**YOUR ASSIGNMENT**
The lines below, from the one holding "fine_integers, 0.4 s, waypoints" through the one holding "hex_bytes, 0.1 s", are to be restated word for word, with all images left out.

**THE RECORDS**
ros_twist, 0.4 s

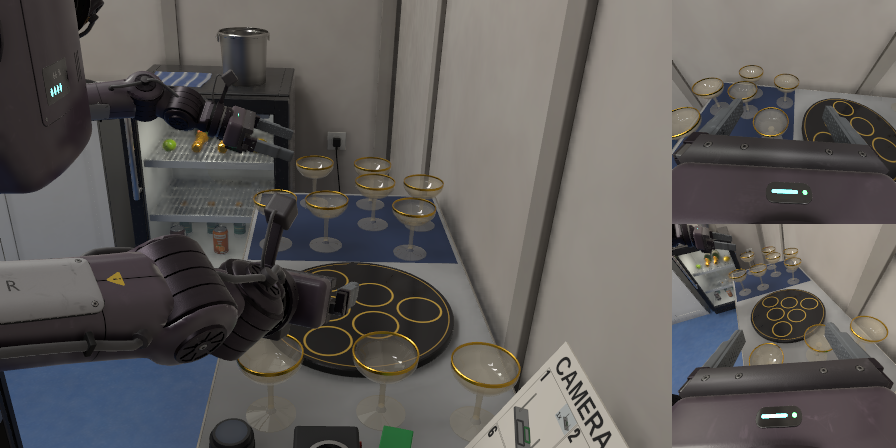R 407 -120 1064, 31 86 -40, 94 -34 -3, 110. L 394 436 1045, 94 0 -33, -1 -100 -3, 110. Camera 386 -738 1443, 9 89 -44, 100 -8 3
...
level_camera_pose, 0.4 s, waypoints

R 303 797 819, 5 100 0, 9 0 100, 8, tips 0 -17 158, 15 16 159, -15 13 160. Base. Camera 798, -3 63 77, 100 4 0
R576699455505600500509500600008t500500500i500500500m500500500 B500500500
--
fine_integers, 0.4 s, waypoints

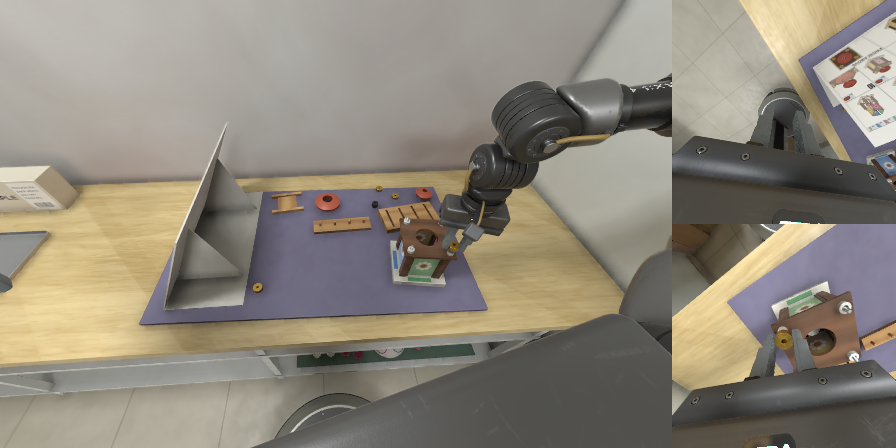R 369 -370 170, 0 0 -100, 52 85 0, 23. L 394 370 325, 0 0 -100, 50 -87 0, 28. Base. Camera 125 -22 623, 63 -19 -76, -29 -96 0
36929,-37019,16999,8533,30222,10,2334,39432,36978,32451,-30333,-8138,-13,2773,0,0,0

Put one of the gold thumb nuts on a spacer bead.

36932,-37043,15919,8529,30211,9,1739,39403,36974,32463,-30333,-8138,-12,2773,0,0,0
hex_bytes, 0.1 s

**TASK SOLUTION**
fine_integers, 0.4 s, waypoints

R 369 -370 170, 0 0 -100, 52 85 0, 23. L 394 370 325, 0 0 -100, 50 -87 0, 28. Base. Camera 125 -22 623, 63 -19 -76, -29 -96 0
36929,-37019,16999,8533,30222,10,2334,39432,36978,32451,-30333,-8138,-13,2773,0,0,0

Put one of the gold thumb nuts on a spacer bead.

36932,-37043,15919,8529,30211,9,1739,39403,36974,32463,-30333,-8138,-12,2773,0,0,0
hex_bytes, 0.1 s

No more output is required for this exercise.